Sometimes the methods employed were ingenious. One successful resurrectionist by night, grave digger by day, would take the body out of the coffin prior to burial and place it in a sack on top. While burying the coffin it was easy to pull the sack up as the soil level rose. At the top of the grave the body would be covered with a thin laver of soil, easily removed when he returned for the body under cover of night. Corpses were also obtained before burial. Snatchers watched the crowded lodging and workhouses in cities, paying careful attention to news of sickness and imminent death. As soon as death struck snatchers could appear claiming to be grieving relatives of the deceased.
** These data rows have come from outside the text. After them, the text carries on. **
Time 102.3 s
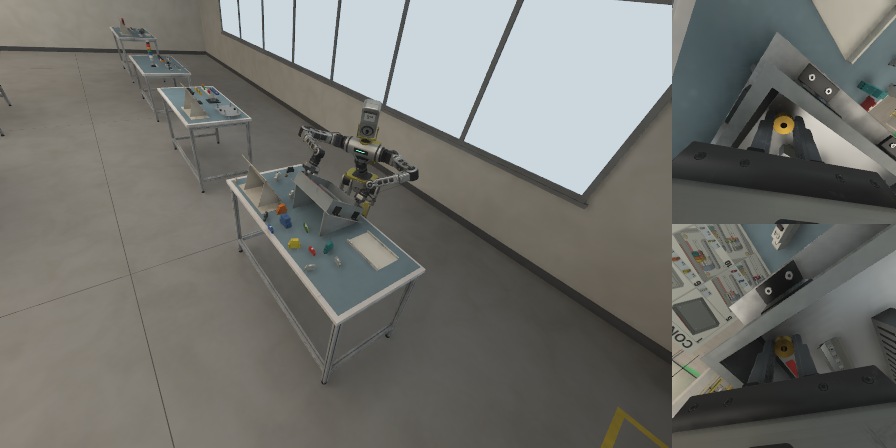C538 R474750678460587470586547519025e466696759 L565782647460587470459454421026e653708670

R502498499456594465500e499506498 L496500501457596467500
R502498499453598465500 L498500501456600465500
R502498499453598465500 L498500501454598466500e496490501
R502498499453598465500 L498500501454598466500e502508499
Merry Andrew, a member of an Edinburgh resurrection gang, would present himself as a relation of the departed and after mourning over the body would depart- ostensibly to arrange the funeral. He would quickly return with a horse and hearse, often accompanied by another gang member called Praying Howard. Howard, dressed as a minister, prayed over the body before the two took their leave with the corpse and with the confidence of the residents.


In time the practice evolved into its ultimate and most sinister form. William Burke and William Hare are Edinburgh's most infamous suppliers of corpses to the medical fraternity, but they were not body-snatchers. The time, trouble and risk involved was neatly bypassed using the simple expedient of murdering their victims. A fuller account of this pair will appear in this blog in due course, but for now it is enough to note that the notoriety of this case and the outrage it created led directly to the Anatomy Act of 1832, which allowed unclaimed bodies and those donated by relatives to be used for the study of anatomy, and required the licensing of anatomy teachers. This UK act of parliament essentially ended the body snatching trade.